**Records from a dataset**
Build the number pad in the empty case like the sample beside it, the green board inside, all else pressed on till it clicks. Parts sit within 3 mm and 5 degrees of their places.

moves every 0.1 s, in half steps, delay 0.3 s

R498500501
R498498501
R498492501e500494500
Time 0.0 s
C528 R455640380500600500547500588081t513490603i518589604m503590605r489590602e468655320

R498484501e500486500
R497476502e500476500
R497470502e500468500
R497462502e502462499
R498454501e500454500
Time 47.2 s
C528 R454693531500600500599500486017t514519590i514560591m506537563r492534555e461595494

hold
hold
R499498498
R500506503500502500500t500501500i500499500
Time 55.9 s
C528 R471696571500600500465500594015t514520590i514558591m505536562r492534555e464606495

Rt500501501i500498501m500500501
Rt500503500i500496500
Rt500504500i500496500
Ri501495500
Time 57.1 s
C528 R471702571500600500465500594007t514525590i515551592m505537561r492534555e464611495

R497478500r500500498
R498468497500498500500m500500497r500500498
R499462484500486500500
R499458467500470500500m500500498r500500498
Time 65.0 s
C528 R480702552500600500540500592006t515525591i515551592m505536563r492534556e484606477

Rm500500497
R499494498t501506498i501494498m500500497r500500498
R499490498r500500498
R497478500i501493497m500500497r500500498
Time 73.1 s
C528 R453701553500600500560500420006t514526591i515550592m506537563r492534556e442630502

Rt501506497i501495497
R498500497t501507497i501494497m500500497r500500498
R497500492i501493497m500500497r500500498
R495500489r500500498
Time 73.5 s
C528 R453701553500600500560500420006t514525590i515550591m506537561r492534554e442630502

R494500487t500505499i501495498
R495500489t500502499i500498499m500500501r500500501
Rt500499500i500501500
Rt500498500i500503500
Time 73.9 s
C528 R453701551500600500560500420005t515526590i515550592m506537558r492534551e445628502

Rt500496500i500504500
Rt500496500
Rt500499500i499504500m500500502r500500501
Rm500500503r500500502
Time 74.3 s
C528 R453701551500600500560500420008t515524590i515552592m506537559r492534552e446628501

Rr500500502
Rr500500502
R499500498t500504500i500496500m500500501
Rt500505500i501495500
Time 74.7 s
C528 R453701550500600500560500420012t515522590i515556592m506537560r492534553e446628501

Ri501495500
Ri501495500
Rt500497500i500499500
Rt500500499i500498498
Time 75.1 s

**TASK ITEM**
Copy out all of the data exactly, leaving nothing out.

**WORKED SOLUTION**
Build the number pad in the empty case like the sample beside it, the green board inside, all else pressed on till it clicks. Parts sit within 3 mm and 5 degrees of their places.

moves every 0.1 s, in half steps, delay 0.3 s

R498500501
R498498501
R498492501e500494500
Time 0.0 s
C528 R455640380500600500547500588081t513490603i518589604m503590605r489590602e468655320

R498484501e500486500
R497476502e500476500
R497470502e500468500
R497462502e502462499
R498454501e500454500
Time 47.2 s
C528 R454693531500600500599500486017t514519590i514560591m506537563r492534555e461595494

hold
hold
R499498498
R500506503500502500500t500501500i500499500
Time 55.9 s
C528 R471696571500600500465500594015t514520590i514558591m505536562r492534555e464606495

Rt500501501i500498501m500500501
Rt500503500i500496500
Rt500504500i500496500
Ri501495500
Time 57.1 s
C528 R471702571500600500465500594007t514525590i515551592m505537561r492534555e464611495

R497478500r500500498
R498468497500498500500m500500497r500500498
R499462484500486500500
R499458467500470500500m500500498r500500498
Time 65.0 s
C528 R480702552500600500540500592006t515525591i515551592m505536563r492534556e484606477

Rm500500497
R499494498t501506498i501494498m500500497r500500498
R499490498r500500498
R497478500i501493497m500500497r500500498
Time 73.1 s
C528 R453701553500600500560500420006t514526591i515550592m506537563r492534556e442630502

Rt501506497i501495497
R498500497t501507497i501494497m500500497r500500498
R497500492i501493497m500500497r500500498
R495500489r500500498
Time 73.5 s
C528 R453701553500600500560500420006t514525590i515550591m506537561r492534554e442630502

R494500487t500505499i501495498
R495500489t500502499i500498499m500500501r500500501
Rt500499500i500501500
Rt500498500i500503500
Time 73.9 s
C528 R453701551500600500560500420005t515526590i515550592m506537558r492534551e445628502

Rt500496500i500504500
Rt500496500
Rt500499500i499504500m500500502r500500501
Rm500500503r500500502
Time 74.3 s
C528 R453701551500600500560500420008t515524590i515552592m506537559r492534552e446628501

Rr500500502
Rr500500502
R499500498t500504500i500496500m500500501
Rt500505500i501495500
Time 74.7 s
C528 R453701550500600500560500420012t515522590i515556592m506537560r492534553e446628501

Ri501495500
Ri501495500
Rt500497500i500499500
Rt500500499i500498498
Time 75.1 s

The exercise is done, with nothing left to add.